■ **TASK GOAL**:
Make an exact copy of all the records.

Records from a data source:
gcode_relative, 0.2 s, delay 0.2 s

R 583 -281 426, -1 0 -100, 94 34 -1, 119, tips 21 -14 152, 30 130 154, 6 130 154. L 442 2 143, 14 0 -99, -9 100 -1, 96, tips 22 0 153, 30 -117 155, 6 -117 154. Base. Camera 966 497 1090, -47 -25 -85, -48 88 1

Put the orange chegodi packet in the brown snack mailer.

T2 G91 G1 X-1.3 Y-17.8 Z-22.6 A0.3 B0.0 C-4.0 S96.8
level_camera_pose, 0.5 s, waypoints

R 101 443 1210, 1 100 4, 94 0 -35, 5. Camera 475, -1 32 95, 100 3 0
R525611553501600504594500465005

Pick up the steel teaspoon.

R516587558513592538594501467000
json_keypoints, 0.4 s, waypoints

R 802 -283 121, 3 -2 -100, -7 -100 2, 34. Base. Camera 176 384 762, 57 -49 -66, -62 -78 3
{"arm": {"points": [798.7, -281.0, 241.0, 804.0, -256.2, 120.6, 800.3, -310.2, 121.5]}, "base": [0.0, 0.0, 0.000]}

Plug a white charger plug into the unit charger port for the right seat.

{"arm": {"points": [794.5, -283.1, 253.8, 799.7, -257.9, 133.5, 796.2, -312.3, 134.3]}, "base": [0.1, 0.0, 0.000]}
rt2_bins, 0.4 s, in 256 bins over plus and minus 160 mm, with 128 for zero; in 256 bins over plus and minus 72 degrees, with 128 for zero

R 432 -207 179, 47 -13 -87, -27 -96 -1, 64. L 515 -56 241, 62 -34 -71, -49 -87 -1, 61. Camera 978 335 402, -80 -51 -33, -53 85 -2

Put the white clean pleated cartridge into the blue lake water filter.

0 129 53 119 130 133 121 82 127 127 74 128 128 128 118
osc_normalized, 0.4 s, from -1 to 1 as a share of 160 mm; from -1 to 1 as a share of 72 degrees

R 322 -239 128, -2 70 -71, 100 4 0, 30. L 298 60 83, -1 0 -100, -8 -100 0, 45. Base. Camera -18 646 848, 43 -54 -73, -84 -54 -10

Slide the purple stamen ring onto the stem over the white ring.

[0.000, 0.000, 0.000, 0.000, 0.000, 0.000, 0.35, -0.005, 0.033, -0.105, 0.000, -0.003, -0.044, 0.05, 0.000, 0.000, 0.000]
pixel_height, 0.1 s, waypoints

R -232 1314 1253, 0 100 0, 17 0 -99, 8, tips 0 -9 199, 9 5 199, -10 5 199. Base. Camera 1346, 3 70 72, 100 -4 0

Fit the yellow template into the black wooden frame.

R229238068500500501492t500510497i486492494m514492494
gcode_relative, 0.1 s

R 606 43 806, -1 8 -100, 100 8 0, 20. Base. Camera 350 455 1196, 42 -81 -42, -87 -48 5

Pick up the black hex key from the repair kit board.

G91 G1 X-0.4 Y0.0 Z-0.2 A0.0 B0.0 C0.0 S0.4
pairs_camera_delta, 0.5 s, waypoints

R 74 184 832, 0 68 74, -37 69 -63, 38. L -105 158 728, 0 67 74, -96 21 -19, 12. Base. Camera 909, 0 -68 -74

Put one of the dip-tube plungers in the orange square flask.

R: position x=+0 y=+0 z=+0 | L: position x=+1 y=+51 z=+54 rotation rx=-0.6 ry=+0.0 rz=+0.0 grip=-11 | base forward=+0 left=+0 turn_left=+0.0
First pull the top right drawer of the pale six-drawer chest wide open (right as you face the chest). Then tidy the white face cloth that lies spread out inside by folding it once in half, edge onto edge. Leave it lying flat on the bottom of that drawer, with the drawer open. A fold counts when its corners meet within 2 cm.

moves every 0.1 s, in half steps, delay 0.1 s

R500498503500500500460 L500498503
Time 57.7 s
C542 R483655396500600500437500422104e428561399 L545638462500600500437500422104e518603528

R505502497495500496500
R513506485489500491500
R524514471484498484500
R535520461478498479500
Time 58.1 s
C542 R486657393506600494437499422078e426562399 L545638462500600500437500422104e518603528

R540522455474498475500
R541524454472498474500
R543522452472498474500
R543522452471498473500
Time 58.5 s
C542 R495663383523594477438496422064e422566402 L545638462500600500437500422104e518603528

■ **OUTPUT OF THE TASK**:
gcode_relative, 0.2 s, delay 0.2 s

R 583 -281 426, -1 0 -100, 94 34 -1, 119, tips 21 -14 152, 30 130 154, 6 130 154. L 442 2 143, 14 0 -99, -9 100 -1, 96, tips 22 0 153, 30 -117 155, 6 -117 154. Base. Camera 966 497 1090, -47 -25 -85, -48 88 1

Put the orange chegodi packet in the brown snack mailer.

T2 G91 G1 X-1.3 Y-17.8 Z-22.6 A0.3 B0.0 C-4.0 S96.8
level_camera_pose, 0.5 s, waypoints

R 101 443 1210, 1 100 4, 94 0 -35, 5. Camera 475, -1 32 95, 100 3 0
R525611553501600504594500465005

Pick up the steel teaspoon.

R516587558513592538594501467000
json_keypoints, 0.4 s, waypoints

R 802 -283 121, 3 -2 -100, -7 -100 2, 34. Base. Camera 176 384 762, 57 -49 -66, -62 -78 3
{"arm": {"points": [798.7, -281.0, 241.0, 804.0, -256.2, 120.6, 800.3, -310.2, 121.5]}, "base": [0.0, 0.0, 0.000]}

Plug a white charger plug into the unit charger port for the right seat.

{"arm": {"points": [794.5, -283.1, 253.8, 799.7, -257.9, 133.5, 796.2, -312.3, 134.3]}, "base": [0.1, 0.0, 0.000]}
rt2_bins, 0.4 s, in 256 bins over plus and minus 160 mm, with 128 for zero; in 256 bins over plus and minus 72 degrees, with 128 for zero

R 432 -207 179, 47 -13 -87, -27 -96 -1, 64. L 515 -56 241, 62 -34 -71, -49 -87 -1, 61. Camera 978 335 402, -80 -51 -33, -53 85 -2

Put the white clean pleated cartridge into the blue lake water filter.

0 129 53 119 130 133 121 82 127 127 74 128 128 128 118
osc_normalized, 0.4 s, from -1 to 1 as a share of 160 mm; from -1 to 1 as a share of 72 degrees

R 322 -239 128, -2 70 -71, 100 4 0, 30. L 298 60 83, -1 0 -100, -8 -100 0, 45. Base. Camera -18 646 848, 43 -54 -73, -84 -54 -10

Slide the purple stamen ring onto the stem over the white ring.

[0.000, 0.000, 0.000, 0.000, 0.000, 0.000, 0.35, -0.005, 0.033, -0.105, 0.000, -0.003, -0.044, 0.05, 0.000, 0.000, 0.000]
pixel_height, 0.1 s, waypoints

R -232 1314 1253, 0 100 0, 17 0 -99, 8, tips 0 -9 199, 9 5 199, -10 5 199. Base. Camera 1346, 3 70 72, 100 -4 0

Fit the yellow template into the black wooden frame.

R229238068500500501492t500510497i486492494m514492494
gcode_relative, 0.1 s

R 606 43 806, -1 8 -100, 100 8 0, 20. Base. Camera 350 455 1196, 42 -81 -42, -87 -48 5

Pick up the black hex key from the repair kit board.

G91 G1 X-0.4 Y0.0 Z-0.2 A0.0 B0.0 C0.0 S0.4
pairs_camera_delta, 0.5 s, waypoints

R 74 184 832, 0 68 74, -37 69 -63, 38. L -105 158 728, 0 67 74, -96 21 -19, 12. Base. Camera 909, 0 -68 -74

Put one of the dip-tube plungers in the orange square flask.

R: position x=+0 y=+0 z=+0 | L: position x=+1 y=+51 z=+54 rotation rx=-0.6 ry=+0.0 rz=+0.0 grip=-11 | base forward=+0 left=+0 turn_left=+0.0
First pull the top right drawer of the pale six-drawer chest wide open (right as you face the chest). Then tidy the white face cloth that lies spread out inside by folding it once in half, edge onto edge. Leave it lying flat on the bottom of that drawer, with the drawer open. A fold counts when its corners meet within 2 cm.

moves every 0.1 s, in half steps, delay 0.1 s

R500498503500500500460 L500498503
Time 57.7 s
C542 R483655396500600500437500422104e428561399 L545638462500600500437500422104e518603528

R505502497495500496500
R513506485489500491500
R524514471484498484500
R535520461478498479500
Time 58.1 s
C542 R486657393506600494437499422078e426562399 L545638462500600500437500422104e518603528

R540522455474498475500
R541524454472498474500
R543522452472498474500
R543522452471498473500
Time 58.5 s
C542 R495663383523594477438496422064e422566402 L545638462500600500437500422104e518603528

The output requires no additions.